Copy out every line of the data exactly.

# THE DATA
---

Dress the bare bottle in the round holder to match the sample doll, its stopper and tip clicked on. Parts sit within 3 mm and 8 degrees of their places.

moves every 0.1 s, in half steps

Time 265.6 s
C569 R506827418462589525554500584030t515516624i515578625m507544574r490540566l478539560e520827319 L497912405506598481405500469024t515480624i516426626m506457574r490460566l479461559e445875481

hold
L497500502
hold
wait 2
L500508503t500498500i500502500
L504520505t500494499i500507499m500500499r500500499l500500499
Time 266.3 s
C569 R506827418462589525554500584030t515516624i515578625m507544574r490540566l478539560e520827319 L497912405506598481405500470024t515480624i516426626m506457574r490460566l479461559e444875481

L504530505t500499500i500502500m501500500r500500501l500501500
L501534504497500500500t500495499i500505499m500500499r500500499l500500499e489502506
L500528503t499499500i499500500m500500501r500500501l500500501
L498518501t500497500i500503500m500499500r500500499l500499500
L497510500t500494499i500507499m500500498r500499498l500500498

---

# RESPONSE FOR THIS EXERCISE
Dress the bare bottle in the round holder to match the sample doll, its stopper and tip clicked on. Parts sit within 3 mm and 8 degrees of their places.

moves every 0.1 s, in half steps

Time 265.6 s
C569 R506827418462589525554500584030t515516624i515578625m507544574r490540566l478539560e520827319 L497912405506598481405500469024t515480624i516426626m506457574r490460566l479461559e445875481

hold
L497500502
hold
wait 2
L500508503t500498500i500502500
L504520505t500494499i500507499m500500499r500500499l500500499
Time 266.3 s
C569 R506827418462589525554500584030t515516624i515578625m507544574r490540566l478539560e520827319 L497912405506598481405500470024t515480624i516426626m506457574r490460566l479461559e444875481

L504530505t500499500i500502500m501500500r500500501l500501500
L501534504497500500500t500495499i500505499m500500499r500500499l500500499e489502506
L500528503t499499500i499500500m500500501r500500501l500500501
L498518501t500497500i500503500m500499500r500500499l500499500
L497510500t500494499i500507499m500500498r500499498l500500498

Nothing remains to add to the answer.